DAL TEATRO GRECO DI MESSENE, GRECIA, NUOVE “TRAGICHE” SCOPERTE
Messene, nel Peloponneso, già sito Patrimonio mondiale dell’UNESCO, è famosa anche per il suo teatro: una missione archeologica giapponese ha pubblicato sull’Archaologischen Anzeigers, una prestigiosa pubblicazione del DAI, il Deutsches Archaologisches Instituts, il risultato di una importate ricerca archeologica che avrebbe risolto un interrogativo sull’architettura classica teatrale greca.
Gli archeologi, infatti, ritengono di aver scoperto il ruolo che hanno nei teatri di 2000 anni fa quei filari di regolari conci in pietra posti nei pressi degli antichi teatri.
La “tragedia greca” è sempre stata parte integrante della vita delle popolazioni della penisola ellenica e i teatri ne sono sempre stati il luogo di rappresentazione. I teatri, semplici strutture a cielo aperto, erano abbastanza comuni a partire dal IV secolo a.C., si svilupparono gradualmente in strutture più elaborate ed enormi nei secoli successivi. Sotto l’influenza romana, gli edifici teatrali divennero gradualmente edifici permanenti, con scenae frons, il proscenio, un podium, un auditorium, solitamente costruito in materiali edilizi, vomitoria, velarium.
I regolari conci litici del Teatro di Messene sono larghi dai 9 ai 12 cm e profondi dai 3,8 a 5,4 cm e posti in ortòstati per lungo. Simili filari di pietre sono stati trovati anche nei coevi teatri di Sparta e Megalopolis. Una nuova interpretazione da parte dei ricercatori dell’Università di Kumamoto, in Giappone, ha suggerito che le due diverse strutture sceniche si muovessero separatamente adoperando le cortine murarie rinvenute (ne sono state rinvenute solo tre, ndr), ipotizzando che un quarto filare di ortòstati sia andato completamente perduto.

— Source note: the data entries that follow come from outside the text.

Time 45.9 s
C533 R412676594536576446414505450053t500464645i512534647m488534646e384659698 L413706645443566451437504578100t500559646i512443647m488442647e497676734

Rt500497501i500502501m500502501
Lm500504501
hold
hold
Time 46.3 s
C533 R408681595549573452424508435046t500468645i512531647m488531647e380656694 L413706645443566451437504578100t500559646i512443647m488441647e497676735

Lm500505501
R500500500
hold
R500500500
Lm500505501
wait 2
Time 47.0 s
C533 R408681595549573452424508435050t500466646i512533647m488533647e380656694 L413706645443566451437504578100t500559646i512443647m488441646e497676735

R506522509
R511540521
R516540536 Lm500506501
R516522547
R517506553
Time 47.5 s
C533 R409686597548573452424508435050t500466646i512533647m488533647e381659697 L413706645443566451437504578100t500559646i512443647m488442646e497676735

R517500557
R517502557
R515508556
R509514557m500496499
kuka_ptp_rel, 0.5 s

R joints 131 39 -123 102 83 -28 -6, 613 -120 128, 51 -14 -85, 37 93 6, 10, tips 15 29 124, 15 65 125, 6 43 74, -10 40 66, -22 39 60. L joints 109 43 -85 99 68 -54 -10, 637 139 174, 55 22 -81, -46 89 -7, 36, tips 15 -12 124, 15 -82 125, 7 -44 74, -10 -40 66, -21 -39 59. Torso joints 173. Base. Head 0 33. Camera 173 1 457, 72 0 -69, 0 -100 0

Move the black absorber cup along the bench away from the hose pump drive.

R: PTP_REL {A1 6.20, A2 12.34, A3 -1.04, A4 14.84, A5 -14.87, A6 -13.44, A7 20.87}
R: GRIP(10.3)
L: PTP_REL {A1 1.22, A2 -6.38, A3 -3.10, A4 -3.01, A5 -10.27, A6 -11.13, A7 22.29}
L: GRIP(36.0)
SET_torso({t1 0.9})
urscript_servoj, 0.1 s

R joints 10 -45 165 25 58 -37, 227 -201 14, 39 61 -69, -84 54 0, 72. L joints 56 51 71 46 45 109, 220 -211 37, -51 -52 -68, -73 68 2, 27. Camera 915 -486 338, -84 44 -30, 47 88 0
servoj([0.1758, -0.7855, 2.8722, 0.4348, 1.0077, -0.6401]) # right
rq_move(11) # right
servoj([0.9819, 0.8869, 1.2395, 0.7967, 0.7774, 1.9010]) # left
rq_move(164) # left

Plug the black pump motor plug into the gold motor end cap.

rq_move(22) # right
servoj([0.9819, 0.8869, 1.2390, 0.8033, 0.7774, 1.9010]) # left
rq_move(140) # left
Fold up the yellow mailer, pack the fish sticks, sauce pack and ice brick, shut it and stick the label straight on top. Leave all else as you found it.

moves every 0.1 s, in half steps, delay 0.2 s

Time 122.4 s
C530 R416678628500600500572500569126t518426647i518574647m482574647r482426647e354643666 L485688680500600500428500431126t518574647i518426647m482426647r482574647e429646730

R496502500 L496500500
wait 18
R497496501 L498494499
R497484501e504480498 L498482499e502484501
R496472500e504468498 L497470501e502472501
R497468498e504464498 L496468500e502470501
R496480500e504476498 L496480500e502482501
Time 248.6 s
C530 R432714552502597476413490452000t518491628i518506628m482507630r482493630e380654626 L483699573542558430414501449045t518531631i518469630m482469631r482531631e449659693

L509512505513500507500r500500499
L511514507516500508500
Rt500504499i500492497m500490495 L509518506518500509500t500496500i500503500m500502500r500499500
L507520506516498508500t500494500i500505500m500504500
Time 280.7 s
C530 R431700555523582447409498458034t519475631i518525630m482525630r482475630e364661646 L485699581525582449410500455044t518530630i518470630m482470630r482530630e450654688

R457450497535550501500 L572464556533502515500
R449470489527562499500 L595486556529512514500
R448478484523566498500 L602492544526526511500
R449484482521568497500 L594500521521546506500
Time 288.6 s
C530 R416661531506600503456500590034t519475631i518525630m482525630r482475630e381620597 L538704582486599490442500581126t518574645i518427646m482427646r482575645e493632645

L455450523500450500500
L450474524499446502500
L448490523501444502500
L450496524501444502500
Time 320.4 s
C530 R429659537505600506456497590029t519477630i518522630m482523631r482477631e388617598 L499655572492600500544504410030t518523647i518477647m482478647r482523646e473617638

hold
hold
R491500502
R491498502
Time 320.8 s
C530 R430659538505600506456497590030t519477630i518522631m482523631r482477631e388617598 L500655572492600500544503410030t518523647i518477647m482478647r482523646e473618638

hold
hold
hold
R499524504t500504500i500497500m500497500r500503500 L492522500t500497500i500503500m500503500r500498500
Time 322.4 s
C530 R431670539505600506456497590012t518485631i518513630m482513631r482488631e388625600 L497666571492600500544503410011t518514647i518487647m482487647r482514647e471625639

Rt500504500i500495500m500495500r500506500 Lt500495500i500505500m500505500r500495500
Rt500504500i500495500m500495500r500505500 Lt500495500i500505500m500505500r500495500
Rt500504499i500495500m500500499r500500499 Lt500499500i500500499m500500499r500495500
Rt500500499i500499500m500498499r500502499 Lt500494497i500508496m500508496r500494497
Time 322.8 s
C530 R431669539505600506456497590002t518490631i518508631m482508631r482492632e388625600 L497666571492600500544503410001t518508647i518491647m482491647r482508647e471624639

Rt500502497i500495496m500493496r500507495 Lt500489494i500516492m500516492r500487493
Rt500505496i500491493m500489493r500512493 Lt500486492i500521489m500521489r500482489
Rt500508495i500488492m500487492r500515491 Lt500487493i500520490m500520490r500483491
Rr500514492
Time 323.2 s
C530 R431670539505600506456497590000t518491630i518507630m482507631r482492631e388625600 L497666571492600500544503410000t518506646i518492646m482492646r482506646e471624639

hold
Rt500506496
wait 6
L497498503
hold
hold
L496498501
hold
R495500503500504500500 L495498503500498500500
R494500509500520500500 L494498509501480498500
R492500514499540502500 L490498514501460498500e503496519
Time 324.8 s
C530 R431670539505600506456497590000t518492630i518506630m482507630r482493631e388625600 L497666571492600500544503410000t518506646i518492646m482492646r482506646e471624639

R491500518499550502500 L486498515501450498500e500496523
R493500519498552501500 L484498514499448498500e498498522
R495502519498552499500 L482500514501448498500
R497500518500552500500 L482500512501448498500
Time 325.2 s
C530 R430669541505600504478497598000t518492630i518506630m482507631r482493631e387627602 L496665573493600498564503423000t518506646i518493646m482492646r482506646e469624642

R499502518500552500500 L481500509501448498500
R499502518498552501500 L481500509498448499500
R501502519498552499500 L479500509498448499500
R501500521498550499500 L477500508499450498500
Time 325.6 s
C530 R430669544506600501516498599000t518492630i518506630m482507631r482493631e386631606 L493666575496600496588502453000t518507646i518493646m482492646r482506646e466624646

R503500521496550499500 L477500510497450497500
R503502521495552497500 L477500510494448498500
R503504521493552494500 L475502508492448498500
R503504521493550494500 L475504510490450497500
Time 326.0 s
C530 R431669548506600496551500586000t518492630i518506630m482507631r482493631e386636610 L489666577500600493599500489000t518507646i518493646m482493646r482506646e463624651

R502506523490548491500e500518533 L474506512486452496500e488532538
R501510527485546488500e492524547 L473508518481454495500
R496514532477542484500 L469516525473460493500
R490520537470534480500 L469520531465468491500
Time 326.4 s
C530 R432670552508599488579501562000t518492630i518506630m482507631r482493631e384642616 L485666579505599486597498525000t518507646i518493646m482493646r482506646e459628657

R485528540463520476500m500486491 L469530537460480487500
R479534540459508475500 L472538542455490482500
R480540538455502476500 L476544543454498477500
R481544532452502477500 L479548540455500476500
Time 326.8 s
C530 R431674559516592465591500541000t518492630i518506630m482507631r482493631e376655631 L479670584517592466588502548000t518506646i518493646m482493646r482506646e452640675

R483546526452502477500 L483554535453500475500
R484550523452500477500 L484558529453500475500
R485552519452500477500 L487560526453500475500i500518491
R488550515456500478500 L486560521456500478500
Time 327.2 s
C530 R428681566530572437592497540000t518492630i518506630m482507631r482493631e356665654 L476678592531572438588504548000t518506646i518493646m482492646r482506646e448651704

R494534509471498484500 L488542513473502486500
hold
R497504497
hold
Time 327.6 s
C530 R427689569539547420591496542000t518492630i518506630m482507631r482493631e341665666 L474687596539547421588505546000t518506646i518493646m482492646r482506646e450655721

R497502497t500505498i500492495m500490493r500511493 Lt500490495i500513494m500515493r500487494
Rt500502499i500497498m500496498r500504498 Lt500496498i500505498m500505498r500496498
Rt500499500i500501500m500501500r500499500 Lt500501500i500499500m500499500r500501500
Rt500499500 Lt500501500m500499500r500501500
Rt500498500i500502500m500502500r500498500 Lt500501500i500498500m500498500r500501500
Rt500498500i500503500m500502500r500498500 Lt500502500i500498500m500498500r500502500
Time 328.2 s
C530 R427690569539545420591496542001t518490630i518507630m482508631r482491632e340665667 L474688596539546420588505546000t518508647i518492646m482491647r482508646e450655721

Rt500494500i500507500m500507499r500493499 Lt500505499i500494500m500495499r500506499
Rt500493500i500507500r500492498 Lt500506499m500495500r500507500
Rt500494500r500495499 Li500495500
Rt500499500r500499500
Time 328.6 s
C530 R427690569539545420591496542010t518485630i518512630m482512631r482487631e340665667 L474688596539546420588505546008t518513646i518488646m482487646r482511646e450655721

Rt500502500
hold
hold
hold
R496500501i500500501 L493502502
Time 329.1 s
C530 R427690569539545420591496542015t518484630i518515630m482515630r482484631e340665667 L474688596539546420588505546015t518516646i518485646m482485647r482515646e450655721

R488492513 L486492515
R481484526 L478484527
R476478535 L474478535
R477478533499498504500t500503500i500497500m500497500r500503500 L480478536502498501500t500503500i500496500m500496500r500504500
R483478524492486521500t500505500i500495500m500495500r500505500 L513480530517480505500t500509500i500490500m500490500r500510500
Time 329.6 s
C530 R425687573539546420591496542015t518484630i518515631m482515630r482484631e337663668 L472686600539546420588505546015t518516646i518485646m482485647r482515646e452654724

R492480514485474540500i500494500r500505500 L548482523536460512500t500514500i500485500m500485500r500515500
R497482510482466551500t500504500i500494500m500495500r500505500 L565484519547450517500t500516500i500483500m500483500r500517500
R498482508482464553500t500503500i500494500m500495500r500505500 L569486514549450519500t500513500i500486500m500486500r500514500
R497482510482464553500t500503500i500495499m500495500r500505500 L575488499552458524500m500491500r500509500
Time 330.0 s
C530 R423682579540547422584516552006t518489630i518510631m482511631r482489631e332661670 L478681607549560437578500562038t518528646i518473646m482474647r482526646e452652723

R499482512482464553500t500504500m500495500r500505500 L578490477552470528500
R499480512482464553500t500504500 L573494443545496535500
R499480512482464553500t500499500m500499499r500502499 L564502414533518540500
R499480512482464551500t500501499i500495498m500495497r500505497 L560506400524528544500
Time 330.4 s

Secondo l’archeologo Ryuichi Yoshitake la presenta della quarta cortina è certa, anche se non non rimangono resti visibili: lo studioso è certo che il proscenio e la scena avevano ognuno un dispositivo a ruote retto da un singolo albero. I dispositivi mobili utilizzati tra questi muri componevano la scena vera e propria o un semplice sfondo dipinto, posto dietro gli attori; una elemento a forma di tunnel, il proscenio, invece, era posto di fronte all’auditorium.
Una grande forza sarebbe stata necessaria per spostare le grandi apparecchiature di palco come il proscenio e la scena, ecco perché, confutando studi precedenti in cui secondo una teoria proscenio e scena si posizionavano solo su tre filari di conci, secondo Yoshitake sembra sia più logico che le due strutture avessero ciascuno un proprio set di due file di pietra per muoversi! Non sarebbero state facili da manovrare, afferma Yoshitake, se fosse stato impiegato un unico asse con ruote in legno: erano entrambe lunghe circa 30 metri per diversi metri di altezza.
Queste antiche invenzioni hanno ulteriormente contribuito allo sviluppo dell’adattamento romano dei teatri greci e hanno ancora un’influenza sul design dei palcoscenici odierni: nel teatro moderno, la struttura sopra i palcoscenici tradizionali è conosciuta come l’arco del proscenio.
Ma il “mistero” del numero dei filari di conci non è un libro interamente chiuso. C’è ancora il problema della quarta linea, che manca in tutti e tre i teatri citati: potrebbero non essere semplicemente sopravvissute agli oltre 2000 anni da quando sono state usate l’ultima volta; oppure potrebbero aver avuto uno scopo completamente diverso che non è ancora stato scoperto. Ulteriori ricerche saranno necessarie per rivelare i dettagli di come questi antichi teatri hanno effettivamente portato in scena le loro “tragedie”.